Why challenger banks want to become a marketplace for your finances

With PSD2 and other regulatory initiatives pushing us towards a data-sharing economy, challenger banks in the UK and Europe are steadily heading towards embracing a marketplace mentality that promotes all of a consumer’s finances in one place.

Several challenger banks, such as Starling, Tandem, and Monzo, are already aiming to be the go-to place for a consumer to handle everything with their money. Come January 2018, APIs are going to play a big role within the banking industry as PSD2 makes open banking mandatory.

PWC recently stated that open banking is set to drive a fundamental change in the banking landscape.

“As the regulators take action to further develop competition, the future market will be increasingly varied and modular.

“Open banking will give rise to new business models.”

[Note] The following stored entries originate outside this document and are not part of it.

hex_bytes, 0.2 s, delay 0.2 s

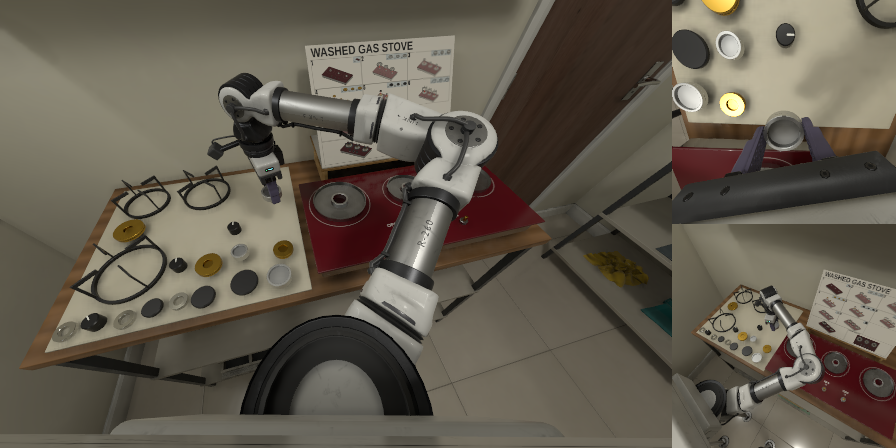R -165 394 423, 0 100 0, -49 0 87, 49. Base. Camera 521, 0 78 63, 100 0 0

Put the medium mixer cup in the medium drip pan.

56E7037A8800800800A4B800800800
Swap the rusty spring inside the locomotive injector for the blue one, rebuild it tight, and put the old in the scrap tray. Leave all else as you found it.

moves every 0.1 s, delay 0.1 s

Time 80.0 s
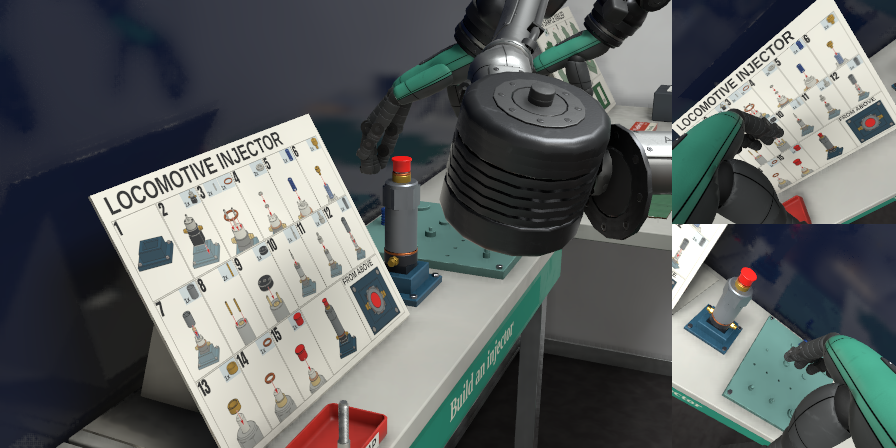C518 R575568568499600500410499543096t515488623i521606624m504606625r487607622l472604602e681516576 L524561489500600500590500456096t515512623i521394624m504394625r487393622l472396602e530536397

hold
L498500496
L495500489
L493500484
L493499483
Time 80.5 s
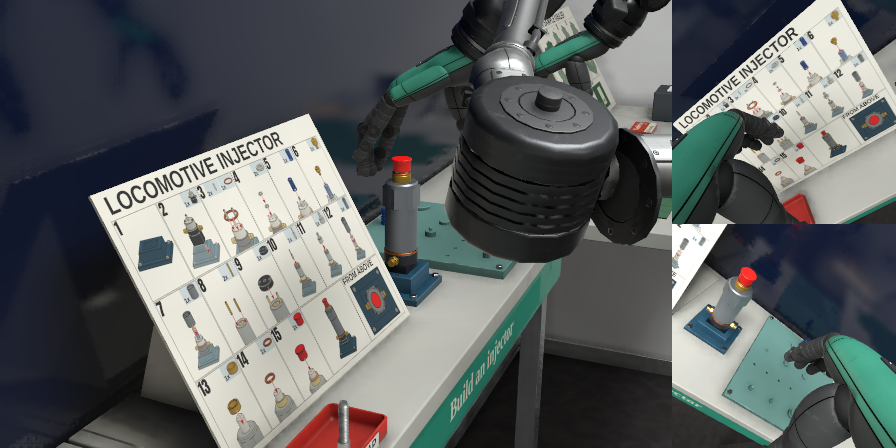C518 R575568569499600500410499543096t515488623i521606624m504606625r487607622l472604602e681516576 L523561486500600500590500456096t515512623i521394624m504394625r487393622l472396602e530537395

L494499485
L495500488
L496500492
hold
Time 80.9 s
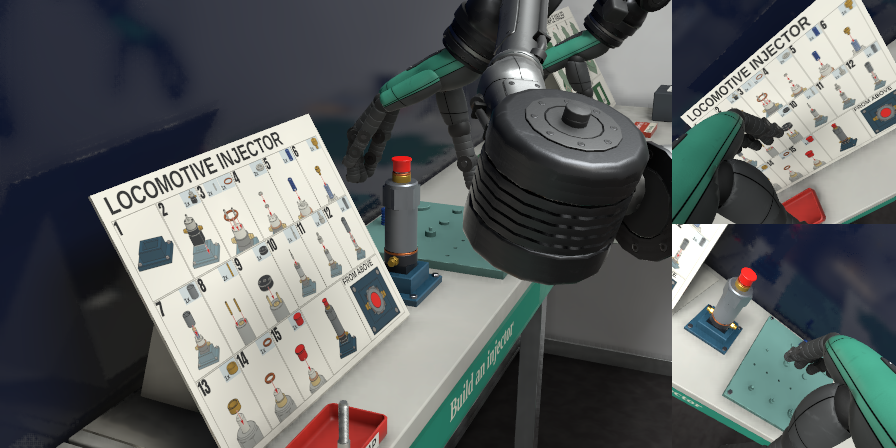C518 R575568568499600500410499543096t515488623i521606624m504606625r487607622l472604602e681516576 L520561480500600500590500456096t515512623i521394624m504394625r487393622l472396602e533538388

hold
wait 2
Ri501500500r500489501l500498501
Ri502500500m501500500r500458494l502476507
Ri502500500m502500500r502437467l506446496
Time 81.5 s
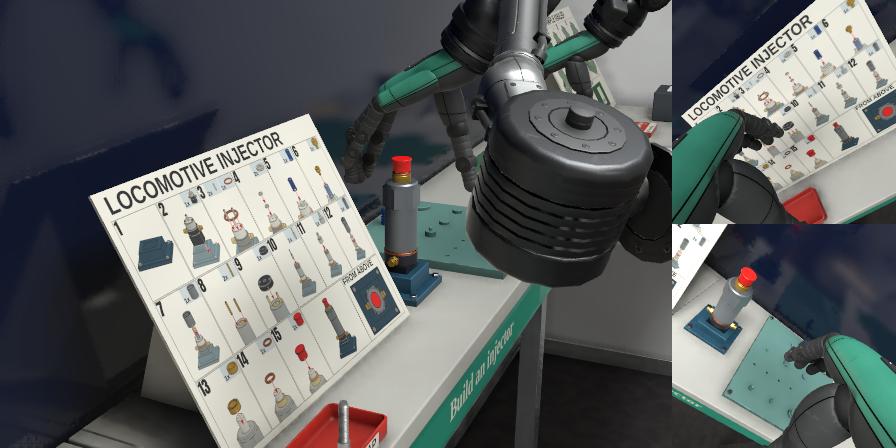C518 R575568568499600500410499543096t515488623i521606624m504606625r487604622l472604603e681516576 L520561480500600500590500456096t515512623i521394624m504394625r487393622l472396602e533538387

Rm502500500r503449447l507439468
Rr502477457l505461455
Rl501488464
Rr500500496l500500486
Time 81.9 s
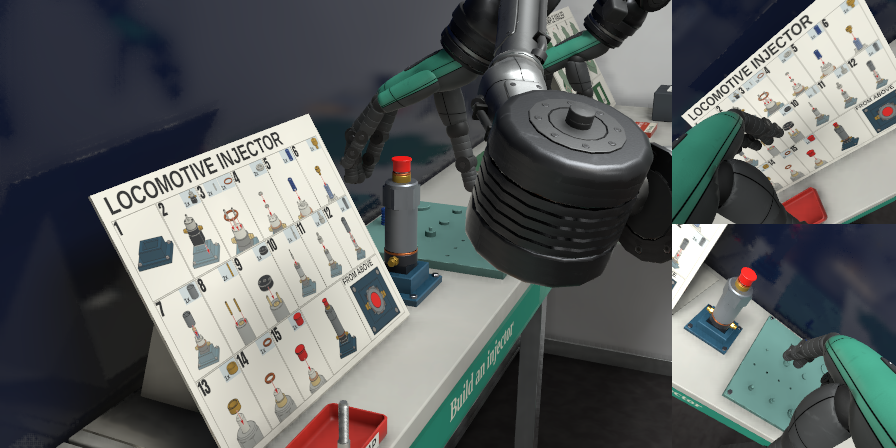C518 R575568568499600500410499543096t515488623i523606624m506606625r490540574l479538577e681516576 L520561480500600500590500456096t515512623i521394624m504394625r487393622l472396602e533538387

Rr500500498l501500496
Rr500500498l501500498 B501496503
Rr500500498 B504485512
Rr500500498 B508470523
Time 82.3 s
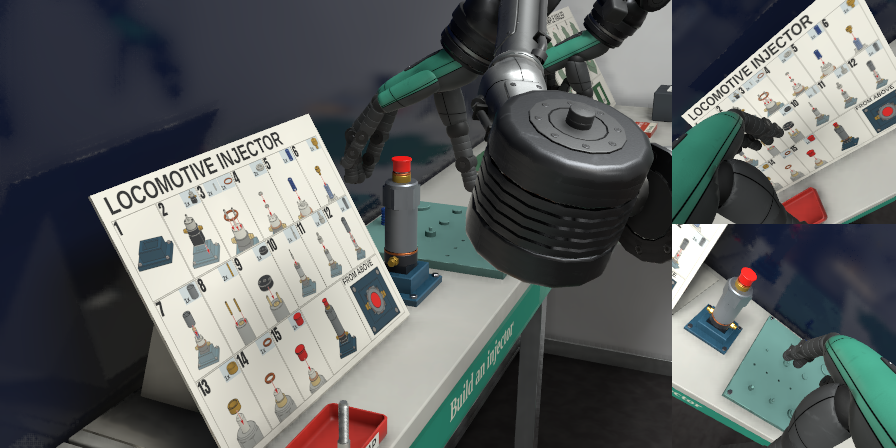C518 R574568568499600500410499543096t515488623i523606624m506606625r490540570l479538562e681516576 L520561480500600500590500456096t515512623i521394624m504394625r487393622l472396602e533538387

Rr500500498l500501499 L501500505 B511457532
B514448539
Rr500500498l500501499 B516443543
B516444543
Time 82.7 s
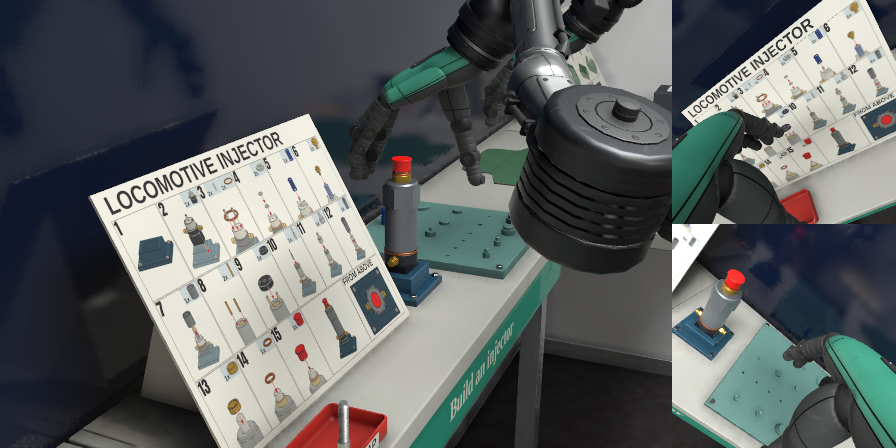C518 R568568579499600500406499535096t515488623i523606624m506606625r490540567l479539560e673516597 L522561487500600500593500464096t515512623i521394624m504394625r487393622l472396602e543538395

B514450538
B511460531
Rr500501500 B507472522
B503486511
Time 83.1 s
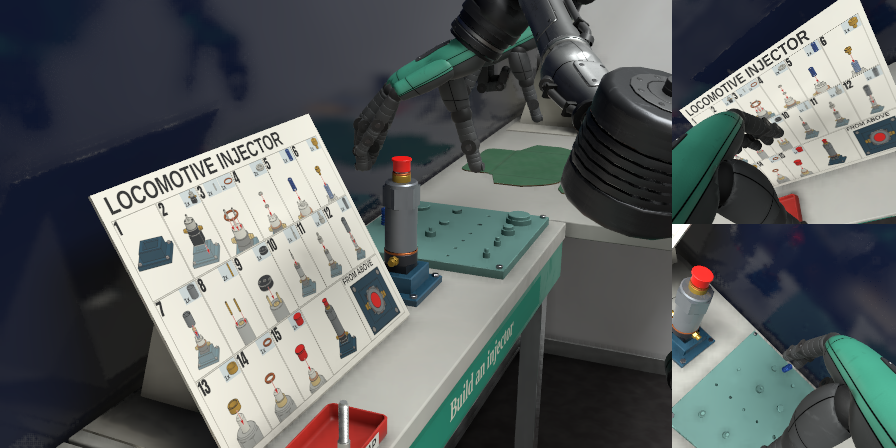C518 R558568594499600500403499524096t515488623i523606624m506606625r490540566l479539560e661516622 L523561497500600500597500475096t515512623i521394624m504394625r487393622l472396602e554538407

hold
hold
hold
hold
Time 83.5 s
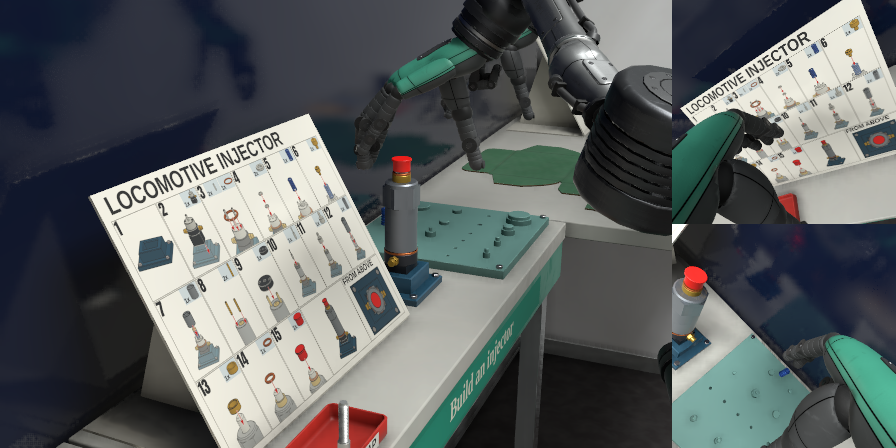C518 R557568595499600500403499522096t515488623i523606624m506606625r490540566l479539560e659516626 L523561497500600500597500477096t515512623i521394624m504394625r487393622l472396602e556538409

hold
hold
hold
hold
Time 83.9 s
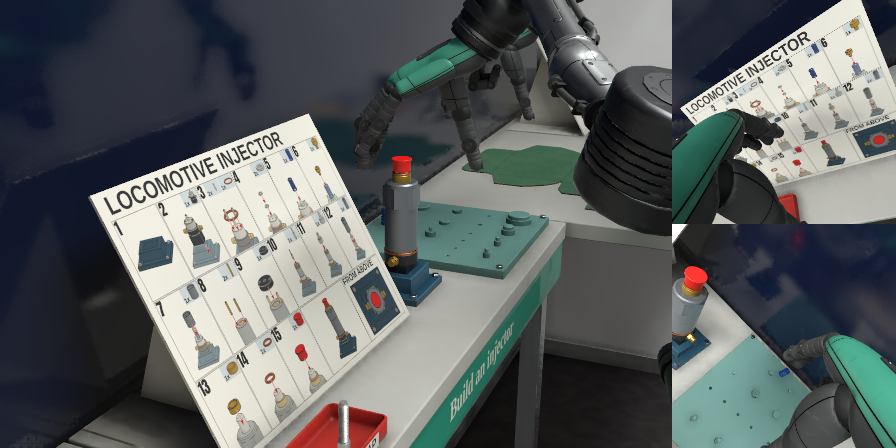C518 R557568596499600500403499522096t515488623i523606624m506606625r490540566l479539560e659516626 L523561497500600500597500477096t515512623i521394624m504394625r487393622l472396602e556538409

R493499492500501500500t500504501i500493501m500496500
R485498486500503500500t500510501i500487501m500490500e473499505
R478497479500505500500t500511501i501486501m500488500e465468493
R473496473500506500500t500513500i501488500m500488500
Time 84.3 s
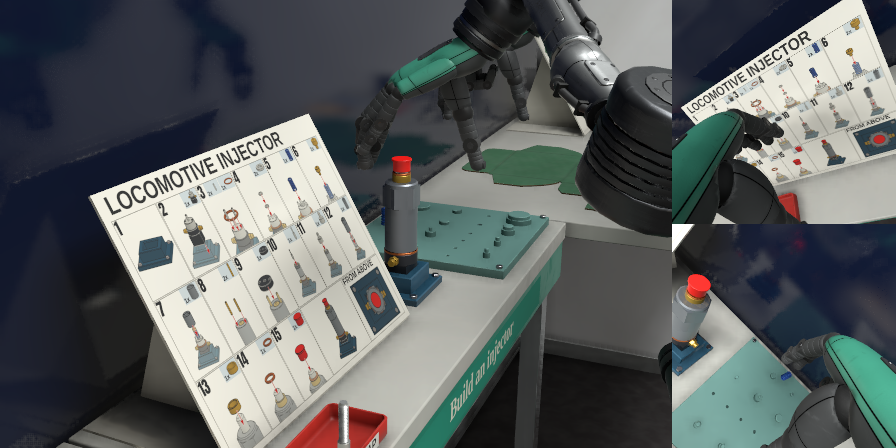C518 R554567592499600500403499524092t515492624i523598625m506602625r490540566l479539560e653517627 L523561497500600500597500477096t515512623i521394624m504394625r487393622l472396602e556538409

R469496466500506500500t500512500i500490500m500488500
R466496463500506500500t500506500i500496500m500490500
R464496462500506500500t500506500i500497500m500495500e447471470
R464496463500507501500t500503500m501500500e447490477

Anne Boden, CEO of digital-only Starling Bank, recently announced a new marketplace feature with the aim of opening up banking using APIs, aligning with the Opening Banking Initiative and PSD2.

“We want Starling to become the gateway to managing your entire financial life on your mobile. We’re all about creating the best current account – so the Marketplace is our way of opening doors to other fintechs and start-ups who have their own unique focus. This way, we can offer our customers the best range of financial products and collaborate with other companies to revolutionise banking.”

Boden believes that creating a financial hub for consumers is the present; creating a financial hub for consumers that works on a model of collaboration and uses AI and analytics to improve financial awareness, decisions and management is the future.

“Not only is the Marketplace an exciting part of the future of fintech, traditional banks are also going to have to think about their futures in a similar way, especially with the upcoming Open Banking Initiative and PSD2 regulation.”

“A marketplace features brings the convenience and efficiency of the way we use our smartphones, to the way we manage our money.

“Customers will benefit from a range of choice — which is not limited by traditional rates and products — and a greater level of transparency and accessibility when it comes to finance.

“Companies will benefit from the focus the Marketplace encourages — one company doesn’t have to offer every financial product and service. We can work together to offer the best ISAs, mortgages, loans, developed by different companies, but brought together in the Starling Marketplace, embedded within our app.”

And when quizzed whether other traditional and challenger banks will follow in Starling’s footsteps, Boden was honest.

“In terms of traditional banks – they will have to become more open and transparent to meet the expectations of regulators. In terms of other fintechs and start-ups, the Marketplace allows us to connect and partner with them, turning ‘competition’ into collaboration.”

And it’s not only challenger banks that have open banking initiatives on their minds. HSBC recently announced the initiative to move towards open banking, with the aim to be the first high street lender to launch an app that allows customers to see all their accounts – including those with other banks – in one place. The move comes months ahead of the PSD2 deadline that imposes banks share their consumer’s personal data.

Moreover, players such as Google, Facebook and Apple all have access to incredible consumer data, behaviour and insights, all of which will be extremely relevant when pairing with payments data.

Until now, banks have largely been able to take customer loyalty as a given, and switching banks has been relatively infrequent – in the UK, only 3.5 million people switched banks between 2013 and early 2017 (just 5% of the 70 million active current accounts). But as more agile tech organisations set high standards in terms of rapidly delivered innovation and customer experience, customer loyalty is no longer guaranteed.

As a result of this, consumers, especially Millennials, won’t shy away from using new platforms that are better tailored to their needs. Indeed, 73% of Millennials have said that they would be more excited about a new offering in financial services from Google, Amazon, Apple, Paypal or Square, than from their own traditional bank.

Huw Jenkins, CTO of The Money Cloud, debates that it’s not all bad news for the banks. Incumbents have the upper hand during the regulatory changes – they have huge customer bases and the trust of their consumers. Whether they can retain their loyal customer base is the question.

Fintech influencer Chris Skinner believes that incumbent banks are going to have to work harder than fintechs, and collaborate with many different technology providers in order to succeed.

It’s clear that customers are the real winners in the midst of PSD2 regulation – they will be able to ask any provider for service, build their own bespoke suite of payment services, and view all of their accounts in one place. The question is, which bank will they turn to?